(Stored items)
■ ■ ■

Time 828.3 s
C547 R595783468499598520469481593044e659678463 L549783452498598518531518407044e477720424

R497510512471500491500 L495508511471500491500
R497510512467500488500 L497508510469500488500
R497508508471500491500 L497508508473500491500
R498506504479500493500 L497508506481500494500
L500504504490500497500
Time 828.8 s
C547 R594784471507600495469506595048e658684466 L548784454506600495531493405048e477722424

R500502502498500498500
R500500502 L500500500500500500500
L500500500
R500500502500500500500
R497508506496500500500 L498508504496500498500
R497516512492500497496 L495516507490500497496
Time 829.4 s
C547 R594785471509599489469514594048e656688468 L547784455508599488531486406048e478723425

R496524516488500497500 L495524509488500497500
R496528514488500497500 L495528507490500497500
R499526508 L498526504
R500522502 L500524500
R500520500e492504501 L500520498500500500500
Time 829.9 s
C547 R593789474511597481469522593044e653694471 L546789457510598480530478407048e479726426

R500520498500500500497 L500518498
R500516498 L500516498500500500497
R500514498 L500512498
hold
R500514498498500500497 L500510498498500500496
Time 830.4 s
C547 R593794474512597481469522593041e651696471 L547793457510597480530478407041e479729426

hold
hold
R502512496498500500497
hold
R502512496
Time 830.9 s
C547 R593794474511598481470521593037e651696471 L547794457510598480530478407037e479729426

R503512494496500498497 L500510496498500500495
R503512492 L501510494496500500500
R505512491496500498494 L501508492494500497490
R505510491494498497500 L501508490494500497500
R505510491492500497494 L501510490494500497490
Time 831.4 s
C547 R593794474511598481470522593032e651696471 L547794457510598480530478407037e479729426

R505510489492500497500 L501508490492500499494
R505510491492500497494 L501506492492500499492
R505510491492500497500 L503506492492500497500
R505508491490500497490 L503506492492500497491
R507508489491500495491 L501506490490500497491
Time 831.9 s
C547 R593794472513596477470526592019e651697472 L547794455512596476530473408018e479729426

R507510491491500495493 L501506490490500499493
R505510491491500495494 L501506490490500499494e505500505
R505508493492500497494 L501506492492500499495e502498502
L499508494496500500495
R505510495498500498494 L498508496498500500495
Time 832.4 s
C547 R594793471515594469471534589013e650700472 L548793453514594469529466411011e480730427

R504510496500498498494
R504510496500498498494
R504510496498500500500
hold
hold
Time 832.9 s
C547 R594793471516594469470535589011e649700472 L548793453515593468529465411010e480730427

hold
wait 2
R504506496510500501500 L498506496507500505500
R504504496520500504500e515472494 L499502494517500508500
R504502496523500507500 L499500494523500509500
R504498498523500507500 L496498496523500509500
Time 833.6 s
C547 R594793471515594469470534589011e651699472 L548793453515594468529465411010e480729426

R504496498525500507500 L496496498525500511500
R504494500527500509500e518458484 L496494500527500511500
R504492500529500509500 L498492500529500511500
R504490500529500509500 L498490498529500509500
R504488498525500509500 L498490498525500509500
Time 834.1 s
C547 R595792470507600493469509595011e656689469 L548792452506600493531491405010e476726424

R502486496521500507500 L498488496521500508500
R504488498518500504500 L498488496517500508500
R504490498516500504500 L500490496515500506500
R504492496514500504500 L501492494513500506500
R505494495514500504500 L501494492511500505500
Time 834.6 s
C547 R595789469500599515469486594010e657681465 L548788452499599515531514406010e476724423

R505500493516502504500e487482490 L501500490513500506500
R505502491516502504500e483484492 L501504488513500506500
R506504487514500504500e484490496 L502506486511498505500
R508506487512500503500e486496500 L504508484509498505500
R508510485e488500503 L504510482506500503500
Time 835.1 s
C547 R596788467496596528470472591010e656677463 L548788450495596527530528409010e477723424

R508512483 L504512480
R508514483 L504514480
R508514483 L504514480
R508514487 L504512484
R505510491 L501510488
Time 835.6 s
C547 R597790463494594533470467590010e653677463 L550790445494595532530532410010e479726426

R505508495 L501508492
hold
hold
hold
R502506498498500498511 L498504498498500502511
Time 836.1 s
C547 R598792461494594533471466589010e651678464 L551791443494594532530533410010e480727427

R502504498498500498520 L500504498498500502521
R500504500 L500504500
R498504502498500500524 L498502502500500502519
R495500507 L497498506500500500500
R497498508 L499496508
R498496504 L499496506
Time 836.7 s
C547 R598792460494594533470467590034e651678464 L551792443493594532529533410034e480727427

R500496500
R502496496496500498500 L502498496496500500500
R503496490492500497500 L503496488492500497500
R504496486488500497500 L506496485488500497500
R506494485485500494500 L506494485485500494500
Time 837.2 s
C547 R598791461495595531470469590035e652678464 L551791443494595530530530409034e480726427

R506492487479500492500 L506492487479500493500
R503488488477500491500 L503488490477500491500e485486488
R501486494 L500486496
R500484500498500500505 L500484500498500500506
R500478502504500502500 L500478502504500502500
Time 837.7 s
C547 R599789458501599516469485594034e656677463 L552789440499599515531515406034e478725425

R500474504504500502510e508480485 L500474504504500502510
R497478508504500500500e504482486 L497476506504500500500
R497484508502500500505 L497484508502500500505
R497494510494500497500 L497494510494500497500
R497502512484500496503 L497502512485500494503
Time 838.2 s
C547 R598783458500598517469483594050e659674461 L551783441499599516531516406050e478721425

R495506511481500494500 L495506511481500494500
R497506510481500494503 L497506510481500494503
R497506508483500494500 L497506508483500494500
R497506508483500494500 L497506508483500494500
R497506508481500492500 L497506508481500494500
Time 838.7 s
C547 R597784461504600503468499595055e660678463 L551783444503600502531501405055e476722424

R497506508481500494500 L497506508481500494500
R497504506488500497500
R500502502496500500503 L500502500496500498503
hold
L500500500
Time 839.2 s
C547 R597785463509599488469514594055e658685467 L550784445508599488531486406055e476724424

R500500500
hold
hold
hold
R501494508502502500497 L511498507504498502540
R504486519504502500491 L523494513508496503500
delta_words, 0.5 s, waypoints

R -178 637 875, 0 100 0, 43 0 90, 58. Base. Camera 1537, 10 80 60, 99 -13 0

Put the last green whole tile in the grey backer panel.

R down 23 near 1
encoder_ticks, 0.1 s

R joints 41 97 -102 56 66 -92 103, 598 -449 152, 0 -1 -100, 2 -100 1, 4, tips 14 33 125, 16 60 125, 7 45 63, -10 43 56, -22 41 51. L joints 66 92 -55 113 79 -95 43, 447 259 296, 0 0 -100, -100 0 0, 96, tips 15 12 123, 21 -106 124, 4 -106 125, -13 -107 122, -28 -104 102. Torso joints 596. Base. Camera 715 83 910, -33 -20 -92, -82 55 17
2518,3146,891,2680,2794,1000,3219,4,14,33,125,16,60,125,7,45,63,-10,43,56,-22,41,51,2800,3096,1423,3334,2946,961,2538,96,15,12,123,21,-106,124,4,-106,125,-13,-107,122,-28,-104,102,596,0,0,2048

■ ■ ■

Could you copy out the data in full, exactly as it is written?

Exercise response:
Time 828.3 s
C547 R595783468499598520469481593044e659678463 L549783452498598518531518407044e477720424

R497510512471500491500 L495508511471500491500
R497510512467500488500 L497508510469500488500
R497508508471500491500 L497508508473500491500
R498506504479500493500 L497508506481500494500
L500504504490500497500
Time 828.8 s
C547 R594784471507600495469506595048e658684466 L548784454506600495531493405048e477722424

R500502502498500498500
R500500502 L500500500500500500500
L500500500
R500500502500500500500
R497508506496500500500 L498508504496500498500
R497516512492500497496 L495516507490500497496
Time 829.4 s
C547 R594785471509599489469514594048e656688468 L547784455508599488531486406048e478723425

R496524516488500497500 L495524509488500497500
R496528514488500497500 L495528507490500497500
R499526508 L498526504
R500522502 L500524500
R500520500e492504501 L500520498500500500500
Time 829.9 s
C547 R593789474511597481469522593044e653694471 L546789457510598480530478407048e479726426

R500520498500500500497 L500518498
R500516498 L500516498500500500497
R500514498 L500512498
hold
R500514498498500500497 L500510498498500500496
Time 830.4 s
C547 R593794474512597481469522593041e651696471 L547793457510597480530478407041e479729426

hold
hold
R502512496498500500497
hold
R502512496
Time 830.9 s
C547 R593794474511598481470521593037e651696471 L547794457510598480530478407037e479729426

R503512494496500498497 L500510496498500500495
R503512492 L501510494496500500500
R505512491496500498494 L501508492494500497490
R505510491494498497500 L501508490494500497500
R505510491492500497494 L501510490494500497490
Time 831.4 s
C547 R593794474511598481470522593032e651696471 L547794457510598480530478407037e479729426

R505510489492500497500 L501508490492500499494
R505510491492500497494 L501506492492500499492
R505510491492500497500 L503506492492500497500
R505508491490500497490 L503506492492500497491
R507508489491500495491 L501506490490500497491
Time 831.9 s
C547 R593794472513596477470526592019e651697472 L547794455512596476530473408018e479729426

R507510491491500495493 L501506490490500499493
R505510491491500495494 L501506490490500499494e505500505
R505508493492500497494 L501506492492500499495e502498502
L499508494496500500495
R505510495498500498494 L498508496498500500495
Time 832.4 s
C547 R594793471515594469471534589013e650700472 L548793453514594469529466411011e480730427

R504510496500498498494
R504510496500498498494
R504510496498500500500
hold
hold
Time 832.9 s
C547 R594793471516594469470535589011e649700472 L548793453515593468529465411010e480730427

hold
wait 2
R504506496510500501500 L498506496507500505500
R504504496520500504500e515472494 L499502494517500508500
R504502496523500507500 L499500494523500509500
R504498498523500507500 L496498496523500509500
Time 833.6 s
C547 R594793471515594469470534589011e651699472 L548793453515594468529465411010e480729426

R504496498525500507500 L496496498525500511500
R504494500527500509500e518458484 L496494500527500511500
R504492500529500509500 L498492500529500511500
R504490500529500509500 L498490498529500509500
R504488498525500509500 L498490498525500509500
Time 834.1 s
C547 R595792470507600493469509595011e656689469 L548792452506600493531491405010e476726424

R502486496521500507500 L498488496521500508500
R504488498518500504500 L498488496517500508500
R504490498516500504500 L500490496515500506500
R504492496514500504500 L501492494513500506500
R505494495514500504500 L501494492511500505500
Time 834.6 s
C547 R595789469500599515469486594010e657681465 L548788452499599515531514406010e476724423

R505500493516502504500e487482490 L501500490513500506500
R505502491516502504500e483484492 L501504488513500506500
R506504487514500504500e484490496 L502506486511498505500
R508506487512500503500e486496500 L504508484509498505500
R508510485e488500503 L504510482506500503500
Time 835.1 s
C547 R596788467496596528470472591010e656677463 L548788450495596527530528409010e477723424

R508512483 L504512480
R508514483 L504514480
R508514483 L504514480
R508514487 L504512484
R505510491 L501510488
Time 835.6 s
C547 R597790463494594533470467590010e653677463 L550790445494595532530532410010e479726426

R505508495 L501508492
hold
hold
hold
R502506498498500498511 L498504498498500502511
Time 836.1 s
C547 R598792461494594533471466589010e651678464 L551791443494594532530533410010e480727427

R502504498498500498520 L500504498498500502521
R500504500 L500504500
R498504502498500500524 L498502502500500502519
R495500507 L497498506500500500500
R497498508 L499496508
R498496504 L499496506
Time 836.7 s
C547 R598792460494594533470467590034e651678464 L551792443493594532529533410034e480727427

R500496500
R502496496496500498500 L502498496496500500500
R503496490492500497500 L503496488492500497500
R504496486488500497500 L506496485488500497500
R506494485485500494500 L506494485485500494500
Time 837.2 s
C547 R598791461495595531470469590035e652678464 L551791443494595530530530409034e480726427

R506492487479500492500 L506492487479500493500
R503488488477500491500 L503488490477500491500e485486488
R501486494 L500486496
R500484500498500500505 L500484500498500500506
R500478502504500502500 L500478502504500502500
Time 837.7 s
C547 R599789458501599516469485594034e656677463 L552789440499599515531515406034e478725425

R500474504504500502510e508480485 L500474504504500502510
R497478508504500500500e504482486 L497476506504500500500
R497484508502500500505 L497484508502500500505
R497494510494500497500 L497494510494500497500
R497502512484500496503 L497502512485500494503
Time 838.2 s
C547 R598783458500598517469483594050e659674461 L551783441499599516531516406050e478721425

R495506511481500494500 L495506511481500494500
R497506510481500494503 L497506510481500494503
R497506508483500494500 L497506508483500494500
R497506508483500494500 L497506508483500494500
R497506508481500492500 L497506508481500494500
Time 838.7 s
C547 R597784461504600503468499595055e660678463 L551783444503600502531501405055e476722424

R497506508481500494500 L497506508481500494500
R497504506488500497500
R500502502496500500503 L500502500496500498503
hold
L500500500
Time 839.2 s
C547 R597785463509599488469514594055e658685467 L550784445508599488531486406055e476724424

R500500500
hold
hold
hold
R501494508502502500497 L511498507504498502540
R504486519504502500491 L523494513508496503500
delta_words, 0.5 s, waypoints

R -178 637 875, 0 100 0, 43 0 90, 58. Base. Camera 1537, 10 80 60, 99 -13 0

Put the last green whole tile in the grey backer panel.

R down 23 near 1
encoder_ticks, 0.1 s

R joints 41 97 -102 56 66 -92 103, 598 -449 152, 0 -1 -100, 2 -100 1, 4, tips 14 33 125, 16 60 125, 7 45 63, -10 43 56, -22 41 51. L joints 66 92 -55 113 79 -95 43, 447 259 296, 0 0 -100, -100 0 0, 96, tips 15 12 123, 21 -106 124, 4 -106 125, -13 -107 122, -28 -104 102. Torso joints 596. Base. Camera 715 83 910, -33 -20 -92, -82 55 17
2518,3146,891,2680,2794,1000,3219,4,14,33,125,16,60,125,7,45,63,-10,43,56,-22,41,51,2800,3096,1423,3334,2946,961,2538,96,15,12,123,21,-106,124,4,-106,125,-13,-107,122,-28,-104,102,596,0,0,2048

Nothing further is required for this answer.